У нас нет больше сведений об этом деле до истечения нескольких месяцев, когда судья, в самый момент кажущейся победы, оказывается разгромлен своим бдительным противником. Он получил контроль над леди Мар — она была на пути в Шотландию, «в надежных руках», но не пересекла границу. Это было в 1733 году, через несколько месяцев после того, как леди Грейндж была благополучно доставлена в мрачные пустыни Хескера. Несомненно, какая-то птица небесная прошептала об этом леди Мэри; ибо ее меры были быстрыми и суровыми, и они вызывают у посрамленного интригана много резких выражений и инсинуаций. «Но в дороге она [леди Мар] была схвачена по ордеру лорда-главного судьи, полученному по ложному аффидевиту ее сестры леди Мэри и т. д., и возвращена в Лондон — объявлена сумасшедшей и лордом-канцлером (чьим закадычным другом является мистер Уортли, муж леди Мэри) передана под опеку леди Мэри, к изумлению и возмущению даже всех англичан (сэра Роберта в том числе); и Илей притворялся, что сердится на это, но отказался дать мне ту помощь через короля в совете, которая по закону была, несомненно, компетентной».

Люди, с которыми лондонские связи сводили судью, представляют собой собрание ослепительных имен на небосводе моды и остроумия. Болингброк, Уиндхэм и «придворный Талбот» упоминаются вскользь. Грейндж говорит мимоходом: «Я знаком с Честерфилдом». У него есть что сказать о «милой Лепель», «жене того лорда Херви, который прошлой зимой написал памфлет против мистера Палтни и, после ответа мистера Палтни, сразился с ним и был ранен». Арбетнот и принц классических коллекционеров Ричард Мид смешиваются с обычными участниками сцены. Юный Мюррей, тогда еще не коронный адвокат, но достаточно выдающийся своим остроумием, красноречием и модной знаменитостью, чтобы вызвать почти бессмертные комплименты Поупа, должно быть, был одним из блестящего круга; и в ранний период его общения с сестрой жены его брата случай был бы странно против него, если бы он иногда не встречал в обычном кругу бледного искаженного юношу с благородными интеллектуальными чертами лица и огненным взглядом, чья война остроумия и злобы с «яростной Сапфо» оставила мир в нерешительности, смеяться ли вместе с их яростным остроумием или оплакивать печальную картину извращенного гения, демонстрируемую ненавистью столь ничтожной, но столь неугасимой.

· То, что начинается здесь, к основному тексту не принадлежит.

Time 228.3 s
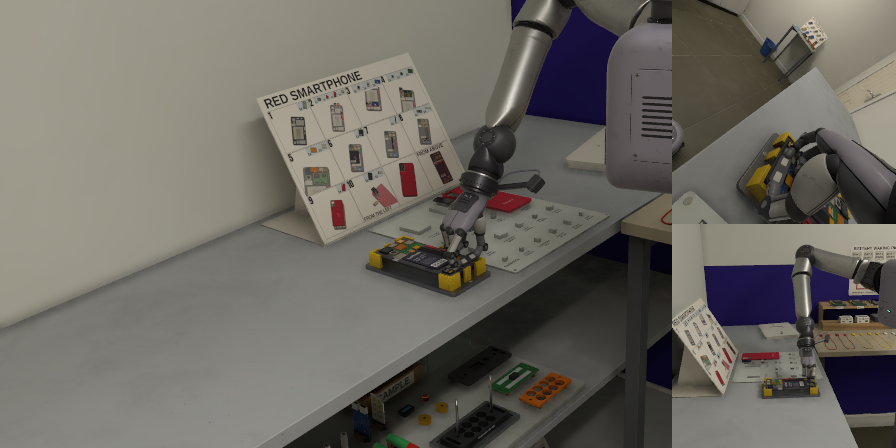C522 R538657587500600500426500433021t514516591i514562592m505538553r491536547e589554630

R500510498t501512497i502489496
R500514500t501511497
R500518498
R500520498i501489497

В своих автобиографических откровениях экономный старый судья оставляет некоторые следы своего осознания того, что его поездки из Мерлинс-Уинд в Уайтхолл были решительным переходом из скромного мира в большой. Он так описывает одну из этих поездок в уже цитировавшемся письме, в котором он удовлетворил свой юмор, говоря о себе в третьем лице.

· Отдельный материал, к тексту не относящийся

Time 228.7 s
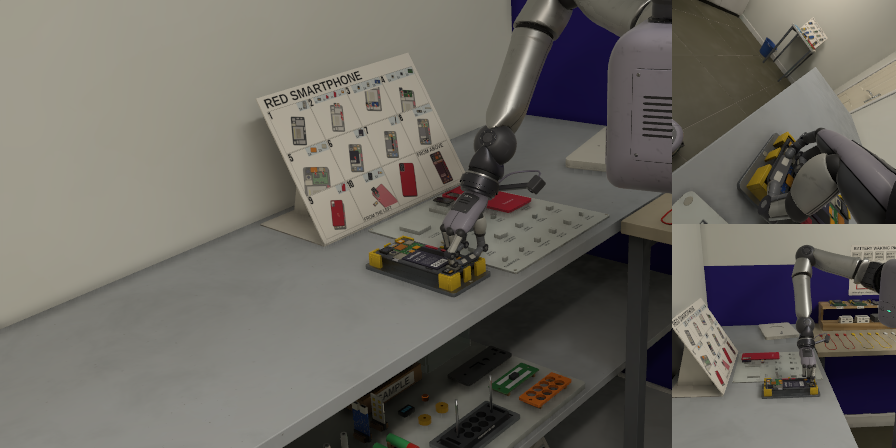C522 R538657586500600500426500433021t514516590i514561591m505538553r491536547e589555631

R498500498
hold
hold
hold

«Лорд Г. теперь довольно хорошо знаком с тамошними порядками; его личные расходы, он уверен, будут небольшими в сравнении; он не будет бывать в дорогих компаниях или домах, кроме как когда того требует дело; ни на каких развлечениях, кроме тех, которые он находит необходимыми для поддержания бодрости своего духа и здоровья своего тела. Он носит простую, а не изысканную одежду. Когда он был там в прошлый раз, он не держал слугу, но имел парня по вызову, которому давал шиллинг в день в те дни, когда должен был быть при дворе или среди знати, и должен был иметь лакея так же необходимо, как пальто на спине или шпагу на боку. Он никогда не был привередлив и расточителен в еде, а теперь и подавно; ибо этой зимой он совсем потерял вкус к французскому кларету, самому дорогому предмету в Лондоне. Он собирается путешествовать без слуги, в котором не видит никакой пользы в дороге, и имеет только почтового мальчика, который у него был бы, даже если бы у него было двадцать собственных слуг; так он путешествовал и в прошлом году».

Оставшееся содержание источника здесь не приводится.